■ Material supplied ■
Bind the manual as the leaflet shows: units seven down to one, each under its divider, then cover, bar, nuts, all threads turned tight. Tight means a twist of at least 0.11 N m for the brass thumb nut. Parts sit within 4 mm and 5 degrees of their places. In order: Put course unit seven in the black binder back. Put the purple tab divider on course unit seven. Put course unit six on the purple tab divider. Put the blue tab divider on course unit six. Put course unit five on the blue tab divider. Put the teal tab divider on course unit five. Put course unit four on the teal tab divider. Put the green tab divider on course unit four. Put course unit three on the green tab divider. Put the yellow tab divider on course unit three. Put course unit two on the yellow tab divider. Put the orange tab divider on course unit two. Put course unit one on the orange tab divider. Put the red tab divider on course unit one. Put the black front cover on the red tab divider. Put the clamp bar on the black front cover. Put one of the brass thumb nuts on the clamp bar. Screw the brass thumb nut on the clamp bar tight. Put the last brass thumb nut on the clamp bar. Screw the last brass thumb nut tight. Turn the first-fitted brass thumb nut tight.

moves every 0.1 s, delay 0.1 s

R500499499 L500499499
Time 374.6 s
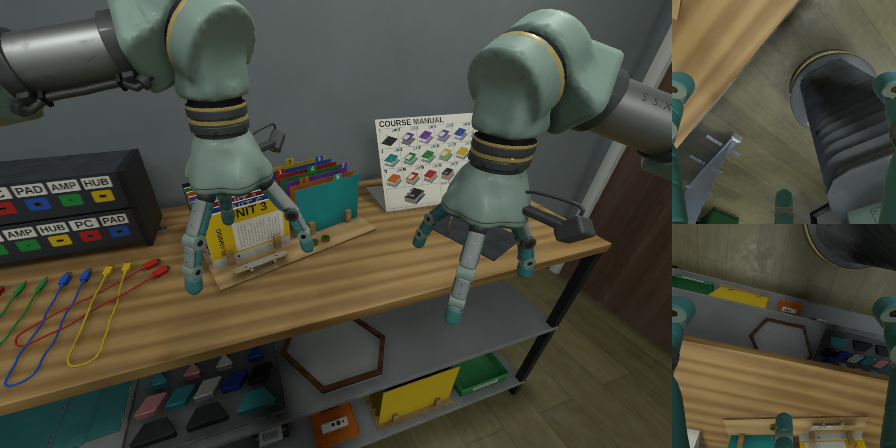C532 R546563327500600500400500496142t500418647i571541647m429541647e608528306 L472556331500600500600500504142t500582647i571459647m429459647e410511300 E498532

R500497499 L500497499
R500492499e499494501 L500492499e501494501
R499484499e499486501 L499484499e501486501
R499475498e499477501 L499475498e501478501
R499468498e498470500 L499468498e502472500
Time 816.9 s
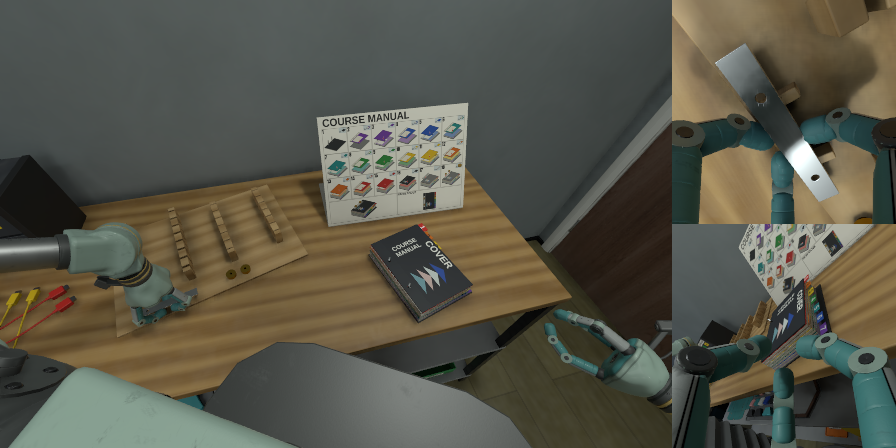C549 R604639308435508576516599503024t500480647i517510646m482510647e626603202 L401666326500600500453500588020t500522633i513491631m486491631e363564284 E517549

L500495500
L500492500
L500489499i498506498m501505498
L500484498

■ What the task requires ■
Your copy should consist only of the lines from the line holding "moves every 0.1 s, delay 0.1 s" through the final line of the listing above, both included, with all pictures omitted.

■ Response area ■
moves every 0.1 s, delay 0.1 s

R500499499 L500499499
Time 374.6 s
C532 R546563327500600500400500496142t500418647i571541647m429541647e608528306 L472556331500600500600500504142t500582647i571459647m429459647e410511300 E498532

R500497499 L500497499
R500492499e499494501 L500492499e501494501
R499484499e499486501 L499484499e501486501
R499475498e499477501 L499475498e501478501
R499468498e498470500 L499468498e502472500
Time 816.9 s
C549 R604639308435508576516599503024t500480647i517510646m482510647e626603202 L401666326500600500453500588020t500522633i513491631m486491631e363564284 E517549

L500495500
L500492500
L500489499i498506498m501505498
L500484498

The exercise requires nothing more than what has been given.